Hacker News new | ask | show | jobs
by brettcvz 1123 days ago
I understand the phrase “feedback is a gift” differently than the author: people are not obligated to give you feedback. If someone has taken the time to give you feedback, this is a generous act, regardless of whether you agree with the feedback or find it helpful.
6 comments

Yes, plenty of (bad) feedback is given in good faith, but I think there's a line where generosity ends and "feedback" becomes a hurtful one-sided channel of emotional venting. It only serves one person, at best.

Would you call it a gift if a visiting neighbour brought a smelly trash bag to your door while screaming at you for "looking like a dead squirrel"? They certainly took the time to carry that leaky bag, think of a sequence of helpful words to tell you, and even risk damaging their vocal cords! They certainly weren't obligated to do so, either. A slap in the face isn't necessarily "a generous act of ancient Egyptian medicinal practice to prevent disease".

We don't have to accept all "gifts" as gifts, so we certainly don't have to call any hurtful garbage as "feedback" in the first place. We don't have obligation to take it as a generous act, either -- wouldn't this make us feel guilty about feeling hurt?

I don't intend to be mean or snarky. Your comment made me think and come up with this sort of "insight".

Your comment made me think as well!
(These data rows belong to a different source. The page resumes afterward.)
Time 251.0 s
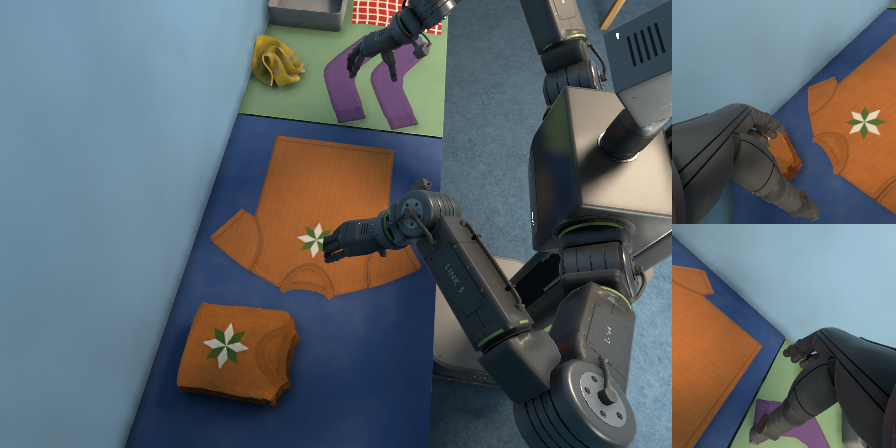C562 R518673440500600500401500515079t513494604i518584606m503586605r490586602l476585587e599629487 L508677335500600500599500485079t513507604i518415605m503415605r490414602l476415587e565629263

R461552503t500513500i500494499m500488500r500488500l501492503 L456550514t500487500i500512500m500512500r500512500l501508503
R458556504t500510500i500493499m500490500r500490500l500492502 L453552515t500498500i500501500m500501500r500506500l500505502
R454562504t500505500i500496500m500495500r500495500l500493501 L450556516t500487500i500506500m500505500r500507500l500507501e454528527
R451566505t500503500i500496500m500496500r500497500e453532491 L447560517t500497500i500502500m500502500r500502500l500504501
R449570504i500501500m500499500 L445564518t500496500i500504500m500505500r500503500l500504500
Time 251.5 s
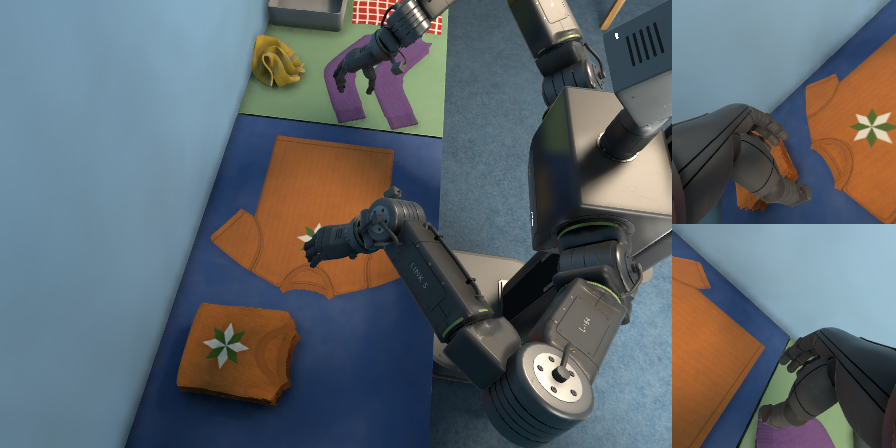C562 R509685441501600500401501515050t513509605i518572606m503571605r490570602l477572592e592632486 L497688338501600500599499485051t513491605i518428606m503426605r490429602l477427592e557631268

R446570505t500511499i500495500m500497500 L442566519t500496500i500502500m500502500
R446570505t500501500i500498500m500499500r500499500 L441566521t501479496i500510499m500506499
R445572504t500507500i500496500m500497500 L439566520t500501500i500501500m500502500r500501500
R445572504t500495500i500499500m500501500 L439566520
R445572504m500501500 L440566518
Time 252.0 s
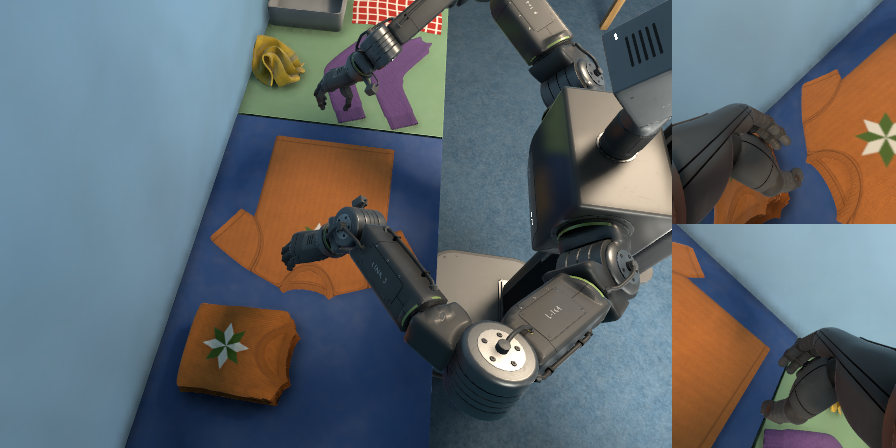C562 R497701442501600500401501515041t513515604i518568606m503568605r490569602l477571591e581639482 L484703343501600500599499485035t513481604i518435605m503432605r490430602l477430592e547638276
I suspect we might be caught in a definitional discussion of the word “feedback” - feedback is a subset of “words someone says to me”.

My working definition of feedback is “things I tell you about something you did with the intent to help you do better next time,” which does warrant the “feedback is a gift” mentality, even if the feedback is poorly delivered, misguided, or wrong. The opposite of love is not hate, it’s apathy.

As other have mentioned, sometimes people say things to you that are not feedback, and are primarily them seeking status, expressing hurt, etc. a caution though that “this person is just having a bad day” is an easy, universal response for dismissing valid but critical feedback.

The customer that gives a $.25 tip on bad service

Hurtful garbage yes

But still a gift

Not all feedback is generous.

There is an industry of some people, rather than looking to provide feedback which accurately reflects the merits and flaws of a given work, who seem to deliberately hate-review everything to a) get clicks, and b) try to make themselves sound smarter than the people who create stuff. It doesn't really help anyone, and is almost entirely a selfish act.

There’s another interesting dimension to it especially in the context of getting feedback from people you regularly interact in life. Regardless of whether the particular feedback was helpful appreciating it as a gift encourages the person to give feedback in the future. This ensures that you continue to get feedback from the person in the future some of which may be very valuable.
Are you assuming that the intent behind feedback is always benign?

IMHO, in work settings it can represent a sort of a power play, esp. if done in public. I, wise, experienced, and objective, have the perspicacity to critique you, a humble, inexperienced, unskilled clod. See how awesome I am?

This likely to be quite a bit more subtle than I've framed it above, of course, but the dynamic remains. And, these dynamics aren't mutually exclusive -- one may have a genuine desire to help and get an ego/status boost from it, (which makes it sometimes tricky to handle gracefully if you're on the receiving end.)

I understand it that way too.

For me it's about how you should react when you get a gift. If a relative offers you something that you don't like, you still appreciate the gesture.

Feedback is a gift, but not all gifts are good ones.

Good feedback is a gift. And by good I mean excluding whining and bullying. The latter two are noise in the feedback channel.